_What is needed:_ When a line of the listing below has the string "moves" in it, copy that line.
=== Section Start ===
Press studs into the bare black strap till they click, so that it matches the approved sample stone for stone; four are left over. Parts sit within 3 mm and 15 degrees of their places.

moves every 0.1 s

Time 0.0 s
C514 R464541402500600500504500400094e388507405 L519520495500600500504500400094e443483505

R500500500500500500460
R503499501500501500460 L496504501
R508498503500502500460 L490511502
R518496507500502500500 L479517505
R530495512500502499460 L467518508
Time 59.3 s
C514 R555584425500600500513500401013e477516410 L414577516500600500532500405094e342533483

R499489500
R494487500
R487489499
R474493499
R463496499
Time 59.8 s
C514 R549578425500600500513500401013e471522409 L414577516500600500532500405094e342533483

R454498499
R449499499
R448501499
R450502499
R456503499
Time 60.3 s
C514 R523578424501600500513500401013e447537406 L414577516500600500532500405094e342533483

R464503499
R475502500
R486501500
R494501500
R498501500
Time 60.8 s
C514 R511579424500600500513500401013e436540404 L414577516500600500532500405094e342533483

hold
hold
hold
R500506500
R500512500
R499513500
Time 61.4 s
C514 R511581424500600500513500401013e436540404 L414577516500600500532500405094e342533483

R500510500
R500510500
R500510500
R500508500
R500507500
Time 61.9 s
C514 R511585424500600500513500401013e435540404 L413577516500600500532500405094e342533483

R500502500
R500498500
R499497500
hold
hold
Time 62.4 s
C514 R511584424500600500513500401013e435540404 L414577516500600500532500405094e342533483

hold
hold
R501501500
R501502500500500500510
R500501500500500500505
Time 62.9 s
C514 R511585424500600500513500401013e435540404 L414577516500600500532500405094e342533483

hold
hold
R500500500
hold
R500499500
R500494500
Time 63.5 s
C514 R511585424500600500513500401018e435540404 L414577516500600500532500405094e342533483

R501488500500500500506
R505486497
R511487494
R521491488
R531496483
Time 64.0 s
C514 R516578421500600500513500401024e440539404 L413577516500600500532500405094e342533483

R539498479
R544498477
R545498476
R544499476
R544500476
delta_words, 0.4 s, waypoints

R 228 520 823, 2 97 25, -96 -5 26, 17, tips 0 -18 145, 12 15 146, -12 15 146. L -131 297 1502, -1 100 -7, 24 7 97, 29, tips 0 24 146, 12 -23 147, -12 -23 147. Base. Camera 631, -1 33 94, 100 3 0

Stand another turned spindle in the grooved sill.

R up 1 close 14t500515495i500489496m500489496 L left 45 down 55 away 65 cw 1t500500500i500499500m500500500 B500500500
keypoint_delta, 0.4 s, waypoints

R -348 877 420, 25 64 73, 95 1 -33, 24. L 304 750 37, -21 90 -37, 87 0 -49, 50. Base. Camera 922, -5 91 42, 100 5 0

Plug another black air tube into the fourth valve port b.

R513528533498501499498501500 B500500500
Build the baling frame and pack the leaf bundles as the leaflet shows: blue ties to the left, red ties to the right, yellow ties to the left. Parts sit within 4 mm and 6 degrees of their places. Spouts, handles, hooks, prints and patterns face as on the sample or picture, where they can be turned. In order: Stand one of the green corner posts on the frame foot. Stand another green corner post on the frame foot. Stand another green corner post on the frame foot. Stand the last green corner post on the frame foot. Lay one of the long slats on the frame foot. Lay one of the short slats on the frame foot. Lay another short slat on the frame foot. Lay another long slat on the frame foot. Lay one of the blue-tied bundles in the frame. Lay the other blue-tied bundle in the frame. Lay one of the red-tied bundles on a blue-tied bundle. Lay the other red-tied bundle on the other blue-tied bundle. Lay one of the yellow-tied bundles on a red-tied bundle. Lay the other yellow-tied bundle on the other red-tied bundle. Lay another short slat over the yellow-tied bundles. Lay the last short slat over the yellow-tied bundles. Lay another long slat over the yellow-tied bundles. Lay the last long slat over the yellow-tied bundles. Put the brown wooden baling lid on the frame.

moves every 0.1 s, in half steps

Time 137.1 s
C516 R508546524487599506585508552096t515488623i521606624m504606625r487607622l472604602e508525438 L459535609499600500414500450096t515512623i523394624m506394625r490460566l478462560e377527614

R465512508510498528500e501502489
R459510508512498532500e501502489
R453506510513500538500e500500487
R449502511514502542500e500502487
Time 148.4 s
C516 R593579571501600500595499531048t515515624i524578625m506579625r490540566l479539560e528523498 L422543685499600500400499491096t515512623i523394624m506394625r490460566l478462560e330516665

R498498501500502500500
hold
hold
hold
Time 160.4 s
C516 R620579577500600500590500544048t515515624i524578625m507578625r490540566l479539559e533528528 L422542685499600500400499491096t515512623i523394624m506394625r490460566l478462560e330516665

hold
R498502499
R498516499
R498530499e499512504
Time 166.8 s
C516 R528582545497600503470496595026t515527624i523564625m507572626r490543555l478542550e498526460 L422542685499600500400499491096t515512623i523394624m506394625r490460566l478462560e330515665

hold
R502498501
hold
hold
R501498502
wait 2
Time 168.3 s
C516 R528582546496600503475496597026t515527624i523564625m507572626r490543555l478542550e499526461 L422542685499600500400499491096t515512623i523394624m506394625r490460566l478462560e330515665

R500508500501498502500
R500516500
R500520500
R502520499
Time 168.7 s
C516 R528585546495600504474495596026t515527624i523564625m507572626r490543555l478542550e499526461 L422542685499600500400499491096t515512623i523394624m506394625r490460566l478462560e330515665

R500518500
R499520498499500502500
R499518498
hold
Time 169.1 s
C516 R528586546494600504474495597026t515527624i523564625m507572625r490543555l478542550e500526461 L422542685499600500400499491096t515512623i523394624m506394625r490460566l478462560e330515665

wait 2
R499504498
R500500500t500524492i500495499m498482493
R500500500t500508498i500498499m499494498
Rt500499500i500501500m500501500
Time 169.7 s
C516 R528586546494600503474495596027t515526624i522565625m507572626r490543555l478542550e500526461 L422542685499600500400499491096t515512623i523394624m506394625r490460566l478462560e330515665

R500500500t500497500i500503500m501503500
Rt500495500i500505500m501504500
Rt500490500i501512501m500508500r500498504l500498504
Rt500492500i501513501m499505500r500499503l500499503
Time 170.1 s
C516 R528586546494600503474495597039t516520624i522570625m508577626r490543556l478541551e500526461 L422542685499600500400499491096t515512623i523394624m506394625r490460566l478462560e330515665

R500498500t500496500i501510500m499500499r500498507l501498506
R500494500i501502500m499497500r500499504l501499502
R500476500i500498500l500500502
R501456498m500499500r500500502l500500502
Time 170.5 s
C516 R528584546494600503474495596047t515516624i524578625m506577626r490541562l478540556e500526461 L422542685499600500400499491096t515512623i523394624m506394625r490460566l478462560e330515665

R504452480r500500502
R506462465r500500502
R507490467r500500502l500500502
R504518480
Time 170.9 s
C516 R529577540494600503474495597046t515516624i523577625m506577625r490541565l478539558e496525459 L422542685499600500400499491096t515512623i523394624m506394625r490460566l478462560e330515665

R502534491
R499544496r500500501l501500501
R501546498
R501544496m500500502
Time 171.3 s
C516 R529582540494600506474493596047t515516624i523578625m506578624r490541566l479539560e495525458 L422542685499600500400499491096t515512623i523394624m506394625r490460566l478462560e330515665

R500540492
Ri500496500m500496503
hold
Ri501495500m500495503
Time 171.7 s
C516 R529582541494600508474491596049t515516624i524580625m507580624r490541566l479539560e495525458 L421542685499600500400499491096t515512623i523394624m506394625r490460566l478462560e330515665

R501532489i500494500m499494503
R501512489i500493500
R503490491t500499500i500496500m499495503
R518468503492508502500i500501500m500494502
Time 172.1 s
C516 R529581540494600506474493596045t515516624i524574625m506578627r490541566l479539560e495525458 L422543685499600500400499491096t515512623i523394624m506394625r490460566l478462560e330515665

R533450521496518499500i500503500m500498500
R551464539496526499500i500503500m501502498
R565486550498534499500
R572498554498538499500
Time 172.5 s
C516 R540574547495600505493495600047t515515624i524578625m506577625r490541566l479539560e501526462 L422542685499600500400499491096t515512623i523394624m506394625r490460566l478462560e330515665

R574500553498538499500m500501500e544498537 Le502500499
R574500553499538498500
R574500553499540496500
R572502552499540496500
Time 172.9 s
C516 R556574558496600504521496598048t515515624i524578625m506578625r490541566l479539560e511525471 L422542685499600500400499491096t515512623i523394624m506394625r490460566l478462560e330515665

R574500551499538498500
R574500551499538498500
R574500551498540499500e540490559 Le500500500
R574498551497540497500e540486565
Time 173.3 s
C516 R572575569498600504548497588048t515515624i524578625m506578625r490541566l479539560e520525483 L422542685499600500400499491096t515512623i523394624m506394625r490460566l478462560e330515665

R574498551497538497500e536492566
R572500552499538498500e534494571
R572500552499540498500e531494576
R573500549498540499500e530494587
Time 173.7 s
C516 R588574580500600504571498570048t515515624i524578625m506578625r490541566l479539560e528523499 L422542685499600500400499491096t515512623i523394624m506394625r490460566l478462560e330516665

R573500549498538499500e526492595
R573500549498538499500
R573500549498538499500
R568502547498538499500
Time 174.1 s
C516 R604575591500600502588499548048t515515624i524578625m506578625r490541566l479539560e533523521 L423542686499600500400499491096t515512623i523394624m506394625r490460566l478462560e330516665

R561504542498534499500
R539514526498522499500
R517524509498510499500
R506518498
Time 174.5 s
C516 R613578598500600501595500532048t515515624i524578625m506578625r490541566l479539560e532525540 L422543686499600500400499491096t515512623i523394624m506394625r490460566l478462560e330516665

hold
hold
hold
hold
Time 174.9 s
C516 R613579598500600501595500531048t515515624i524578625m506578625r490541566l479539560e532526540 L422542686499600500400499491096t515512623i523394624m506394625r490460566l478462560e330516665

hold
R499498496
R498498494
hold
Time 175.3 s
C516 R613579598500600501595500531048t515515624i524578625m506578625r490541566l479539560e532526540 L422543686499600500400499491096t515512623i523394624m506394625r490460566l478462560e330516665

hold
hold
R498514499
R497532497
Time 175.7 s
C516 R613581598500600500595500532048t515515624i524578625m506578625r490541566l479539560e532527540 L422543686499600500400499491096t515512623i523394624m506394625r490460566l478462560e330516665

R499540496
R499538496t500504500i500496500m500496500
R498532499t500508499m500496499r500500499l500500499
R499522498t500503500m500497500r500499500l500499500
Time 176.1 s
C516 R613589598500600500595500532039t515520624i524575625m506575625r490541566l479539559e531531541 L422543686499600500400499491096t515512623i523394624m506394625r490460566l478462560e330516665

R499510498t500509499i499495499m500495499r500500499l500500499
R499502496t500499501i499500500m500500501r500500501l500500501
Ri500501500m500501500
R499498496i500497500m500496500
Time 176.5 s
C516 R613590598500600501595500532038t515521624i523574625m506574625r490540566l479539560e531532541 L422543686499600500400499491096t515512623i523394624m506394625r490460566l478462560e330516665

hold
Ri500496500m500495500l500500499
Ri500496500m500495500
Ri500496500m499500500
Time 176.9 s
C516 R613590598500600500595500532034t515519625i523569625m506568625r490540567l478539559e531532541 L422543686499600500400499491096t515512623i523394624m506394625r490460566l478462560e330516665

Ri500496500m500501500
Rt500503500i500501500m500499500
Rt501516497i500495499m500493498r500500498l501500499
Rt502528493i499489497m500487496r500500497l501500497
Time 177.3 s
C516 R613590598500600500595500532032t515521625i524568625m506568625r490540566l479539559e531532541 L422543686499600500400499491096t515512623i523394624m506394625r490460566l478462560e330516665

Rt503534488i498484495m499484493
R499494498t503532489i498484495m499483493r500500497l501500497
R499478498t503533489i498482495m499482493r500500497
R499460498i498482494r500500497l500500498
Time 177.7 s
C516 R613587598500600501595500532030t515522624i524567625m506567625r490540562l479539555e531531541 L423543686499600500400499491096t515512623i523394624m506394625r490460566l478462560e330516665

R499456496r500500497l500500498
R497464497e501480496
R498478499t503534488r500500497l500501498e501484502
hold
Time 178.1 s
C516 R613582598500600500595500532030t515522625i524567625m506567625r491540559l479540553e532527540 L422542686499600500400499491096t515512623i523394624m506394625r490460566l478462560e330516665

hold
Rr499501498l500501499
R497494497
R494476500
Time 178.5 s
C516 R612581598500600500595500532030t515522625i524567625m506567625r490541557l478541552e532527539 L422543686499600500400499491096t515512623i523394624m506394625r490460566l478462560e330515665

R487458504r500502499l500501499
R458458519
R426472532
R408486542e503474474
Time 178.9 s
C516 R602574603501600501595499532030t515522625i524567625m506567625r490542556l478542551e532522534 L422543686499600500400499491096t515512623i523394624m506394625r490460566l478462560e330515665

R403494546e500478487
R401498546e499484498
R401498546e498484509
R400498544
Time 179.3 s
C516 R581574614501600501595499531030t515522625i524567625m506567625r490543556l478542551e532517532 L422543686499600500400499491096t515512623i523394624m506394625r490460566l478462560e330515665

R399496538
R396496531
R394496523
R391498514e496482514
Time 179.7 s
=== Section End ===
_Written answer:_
moves every 0.1 s
moves every 0.1 s, in half steps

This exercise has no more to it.